BNP Paribas Bank Polska is a Polish bank, majority-owned by Paris-based BNP Paribas. It originates in a joint venture established jointly in 1994 by Banque Nationale de Paris (BNP) and Dresdner Bank, of which BNP Paribas acquired the entire ownership in 2000. It took a much larger dimension with the acquisition by BNP Paribas of BGZ Bank in 2015.

==Overview==

The legal merger of Bank Gospodarki Żywnościowej (BGZ Bank) and the pre-existing BNP Paribas Bank Polska took place on April 30, 2015 by transferring all the assets of BNP Paribas Bank Polska S.A. to Bank BGŻ S.A. After the merger, the bank operated under the name of Bank BGŻ BNP Paribas S.A.

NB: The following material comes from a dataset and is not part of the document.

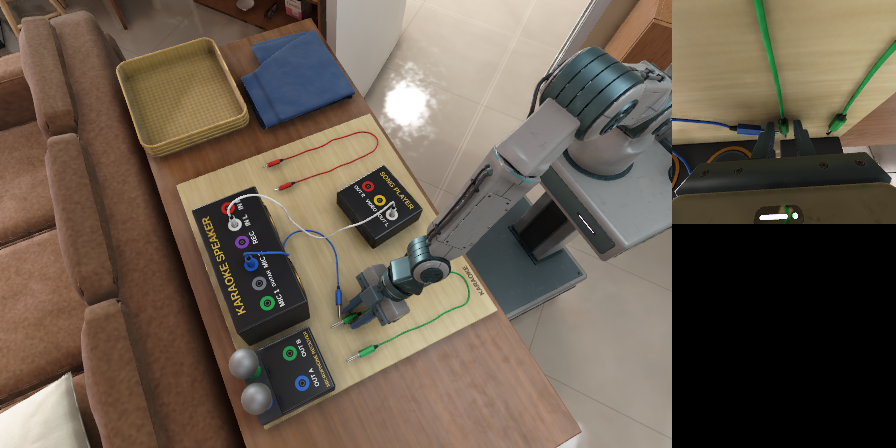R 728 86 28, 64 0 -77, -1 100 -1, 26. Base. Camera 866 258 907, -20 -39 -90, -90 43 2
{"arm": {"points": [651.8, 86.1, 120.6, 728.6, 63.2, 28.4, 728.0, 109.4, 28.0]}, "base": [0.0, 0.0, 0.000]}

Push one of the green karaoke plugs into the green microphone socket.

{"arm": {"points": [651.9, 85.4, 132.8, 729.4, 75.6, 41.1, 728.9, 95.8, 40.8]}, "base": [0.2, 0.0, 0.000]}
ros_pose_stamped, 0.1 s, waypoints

In 2019, the BGŻ brand was finally phased out and replaced with BNP Paribas Bank Polska.

In 2023 the bank was fined for restricting applications for the credit holidays, a program allowing Polish loan holders to postpone payment installments to help them with the rising cost of living, to a maximum of two months instead of the required eight.

As of April 2025, BNP Paribas held an 81 percent stake in BNP Paribas Bank Polska, directly and indirectly through its Belgian subsidiary BNP Paribas Fortis.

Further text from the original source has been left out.